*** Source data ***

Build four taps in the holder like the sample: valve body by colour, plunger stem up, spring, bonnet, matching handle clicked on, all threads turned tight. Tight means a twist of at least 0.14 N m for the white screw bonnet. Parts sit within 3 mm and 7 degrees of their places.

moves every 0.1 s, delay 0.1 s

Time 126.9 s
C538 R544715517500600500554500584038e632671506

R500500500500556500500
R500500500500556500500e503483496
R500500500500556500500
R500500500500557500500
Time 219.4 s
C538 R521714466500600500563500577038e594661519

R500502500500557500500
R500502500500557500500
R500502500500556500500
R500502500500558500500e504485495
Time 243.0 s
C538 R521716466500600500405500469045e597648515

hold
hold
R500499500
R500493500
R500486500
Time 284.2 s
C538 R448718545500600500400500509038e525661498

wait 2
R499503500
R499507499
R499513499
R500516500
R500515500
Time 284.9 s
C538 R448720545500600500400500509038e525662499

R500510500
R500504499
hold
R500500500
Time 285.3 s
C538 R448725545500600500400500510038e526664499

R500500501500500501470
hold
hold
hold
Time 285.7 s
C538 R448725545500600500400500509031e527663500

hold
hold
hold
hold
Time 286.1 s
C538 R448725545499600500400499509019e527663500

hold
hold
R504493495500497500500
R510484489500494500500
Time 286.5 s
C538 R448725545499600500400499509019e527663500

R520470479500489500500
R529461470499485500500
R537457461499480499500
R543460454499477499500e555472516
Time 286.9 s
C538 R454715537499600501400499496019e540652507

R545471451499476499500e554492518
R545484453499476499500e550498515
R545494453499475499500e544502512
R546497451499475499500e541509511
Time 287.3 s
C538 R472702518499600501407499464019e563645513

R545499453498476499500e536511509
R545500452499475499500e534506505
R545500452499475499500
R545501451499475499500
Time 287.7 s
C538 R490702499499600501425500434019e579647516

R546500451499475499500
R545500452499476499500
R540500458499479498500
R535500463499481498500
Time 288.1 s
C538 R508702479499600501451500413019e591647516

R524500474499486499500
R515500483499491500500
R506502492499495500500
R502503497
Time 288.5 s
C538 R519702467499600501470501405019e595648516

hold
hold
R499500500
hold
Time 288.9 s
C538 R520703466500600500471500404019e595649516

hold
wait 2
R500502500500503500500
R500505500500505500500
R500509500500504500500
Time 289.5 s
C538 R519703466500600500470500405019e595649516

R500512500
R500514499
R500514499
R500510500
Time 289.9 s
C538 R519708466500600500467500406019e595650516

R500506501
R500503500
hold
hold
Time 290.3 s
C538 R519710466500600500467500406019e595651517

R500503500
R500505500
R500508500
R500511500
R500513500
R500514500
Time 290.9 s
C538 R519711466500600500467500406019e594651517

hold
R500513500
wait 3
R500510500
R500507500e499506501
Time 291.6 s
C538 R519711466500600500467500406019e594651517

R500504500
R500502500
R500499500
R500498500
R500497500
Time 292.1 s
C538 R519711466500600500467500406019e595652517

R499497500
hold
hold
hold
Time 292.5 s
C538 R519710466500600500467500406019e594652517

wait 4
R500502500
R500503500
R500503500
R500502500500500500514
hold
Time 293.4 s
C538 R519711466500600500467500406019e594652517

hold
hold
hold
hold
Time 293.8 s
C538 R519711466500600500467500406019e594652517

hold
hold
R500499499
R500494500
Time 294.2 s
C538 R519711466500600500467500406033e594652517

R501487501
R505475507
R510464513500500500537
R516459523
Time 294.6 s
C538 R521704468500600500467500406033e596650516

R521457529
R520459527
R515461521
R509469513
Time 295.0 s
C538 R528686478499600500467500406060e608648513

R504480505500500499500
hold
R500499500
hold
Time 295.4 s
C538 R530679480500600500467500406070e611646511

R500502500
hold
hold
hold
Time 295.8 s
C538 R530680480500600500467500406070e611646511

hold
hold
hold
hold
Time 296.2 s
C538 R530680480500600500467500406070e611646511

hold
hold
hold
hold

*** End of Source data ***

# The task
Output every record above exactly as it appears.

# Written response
Build four taps in the holder like the sample: valve body by colour, plunger stem up, spring, bonnet, matching handle clicked on, all threads turned tight. Tight means a twist of at least 0.14 N m for the white screw bonnet. Parts sit within 3 mm and 7 degrees of their places.

moves every 0.1 s, delay 0.1 s

Time 126.9 s
C538 R544715517500600500554500584038e632671506

R500500500500556500500
R500500500500556500500e503483496
R500500500500556500500
R500500500500557500500
Time 219.4 s
C538 R521714466500600500563500577038e594661519

R500502500500557500500
R500502500500557500500
R500502500500556500500
R500502500500558500500e504485495
Time 243.0 s
C538 R521716466500600500405500469045e597648515

hold
hold
R500499500
R500493500
R500486500
Time 284.2 s
C538 R448718545500600500400500509038e525661498

wait 2
R499503500
R499507499
R499513499
R500516500
R500515500
Time 284.9 s
C538 R448720545500600500400500509038e525662499

R500510500
R500504499
hold
R500500500
Time 285.3 s
C538 R448725545500600500400500510038e526664499

R500500501500500501470
hold
hold
hold
Time 285.7 s
C538 R448725545500600500400500509031e527663500

hold
hold
hold
hold
Time 286.1 s
C538 R448725545499600500400499509019e527663500

hold
hold
R504493495500497500500
R510484489500494500500
Time 286.5 s
C538 R448725545499600500400499509019e527663500

R520470479500489500500
R529461470499485500500
R537457461499480499500
R543460454499477499500e555472516
Time 286.9 s
C538 R454715537499600501400499496019e540652507

R545471451499476499500e554492518
R545484453499476499500e550498515
R545494453499475499500e544502512
R546497451499475499500e541509511
Time 287.3 s
C538 R472702518499600501407499464019e563645513

R545499453498476499500e536511509
R545500452499475499500e534506505
R545500452499475499500
R545501451499475499500
Time 287.7 s
C538 R490702499499600501425500434019e579647516

R546500451499475499500
R545500452499476499500
R540500458499479498500
R535500463499481498500
Time 288.1 s
C538 R508702479499600501451500413019e591647516

R524500474499486499500
R515500483499491500500
R506502492499495500500
R502503497
Time 288.5 s
C538 R519702467499600501470501405019e595648516

hold
hold
R499500500
hold
Time 288.9 s
C538 R520703466500600500471500404019e595649516

hold
wait 2
R500502500500503500500
R500505500500505500500
R500509500500504500500
Time 289.5 s
C538 R519703466500600500470500405019e595649516

R500512500
R500514499
R500514499
R500510500
Time 289.9 s
C538 R519708466500600500467500406019e595650516

R500506501
R500503500
hold
hold
Time 290.3 s
C538 R519710466500600500467500406019e595651517

R500503500
R500505500
R500508500
R500511500
R500513500
R500514500
Time 290.9 s
C538 R519711466500600500467500406019e594651517

hold
R500513500
wait 3
R500510500
R500507500e499506501
Time 291.6 s
C538 R519711466500600500467500406019e594651517

R500504500
R500502500
R500499500
R500498500
R500497500
Time 292.1 s
C538 R519711466500600500467500406019e595652517

R499497500
hold
hold
hold
Time 292.5 s
C538 R519710466500600500467500406019e594652517

wait 4
R500502500
R500503500
R500503500
R500502500500500500514
hold
Time 293.4 s
C538 R519711466500600500467500406019e594652517

hold
hold
hold
hold
Time 293.8 s
C538 R519711466500600500467500406019e594652517

hold
hold
R500499499
R500494500
Time 294.2 s
C538 R519711466500600500467500406033e594652517

R501487501
R505475507
R510464513500500500537
R516459523
Time 294.6 s
C538 R521704468500600500467500406033e596650516

R521457529
R520459527
R515461521
R509469513
Time 295.0 s
C538 R528686478499600500467500406060e608648513

R504480505500500499500
hold
R500499500
hold
Time 295.4 s
C538 R530679480500600500467500406070e611646511

R500502500
hold
hold
hold
Time 295.8 s
C538 R530680480500600500467500406070e611646511

hold
hold
hold
hold
Time 296.2 s
C538 R530680480500600500467500406070e611646511

hold
hold
hold
hold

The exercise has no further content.